WASHINGTON (CN) – Citing the Trump administration’s rollback of protections for transgender students, the Supreme Court put a return stamp Monday on a much-anticipated case.
In just over three weeks, the justices had been set to hear oral arguments in the case where the Gloucester County School Board refused to let Gavin Grimm use the boys’ bathroom at school because he was born a girl.
New York and 17 other states and the District of Columbia just submitted their amicus brief supporting Grimm on Friday, but the Supreme Court quietly took the case off its calendar on Monday morning.
“The judgment is vacated, and the case is remanded to the United States Court of Appeals for the Fourth Circuit for further consideration in light of the guidance document issued by the Department of Education and Department of Justice on February 22, 2017,” the order states.
Federal guidance has been at the crux of Grimm’s case for months.

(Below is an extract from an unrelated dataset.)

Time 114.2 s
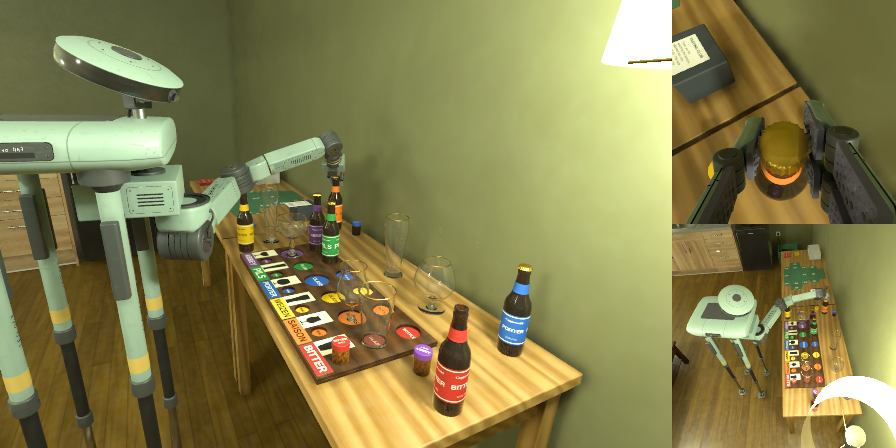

After a federal judge had initially denied Grimm an injunction, the Fourth Circuit reversed last year in the wake of a letter by the Department of Education under the outgoing Obama administration.

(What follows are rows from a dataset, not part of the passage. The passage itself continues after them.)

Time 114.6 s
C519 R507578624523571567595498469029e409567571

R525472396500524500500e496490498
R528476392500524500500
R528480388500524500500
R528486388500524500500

The Obama administration guidance threatened to pull federal funding from public schools that did not honor students by the genders with which they identify.
Though Trump had demonstrated a different stance on the campaign trail, his Justice Department rescinded the Obama-era order on Feb. 22, saying states and school districts should set their own policies.
New York and the other states supporting Grimm had argued in their Friday brief that this kind of policymaking cannot be left to the states, as it will cause transgender people to face enormous burdens when traveling from a state that allows them to choose their bathroom to one that doesn’t.
As to Gloucester’s claims that its policy forestalls a public-safety risk, the group also noted that no state with pro-transgender bathroom policies has seen such fears realized.
West Virginia led a group of 18 attorneys general in a brief supporting Gloucester, saying the Obama administration’s interpretation of Title IX allows a federal agency to reach into an area over which Congress explicitly granted authority to the states.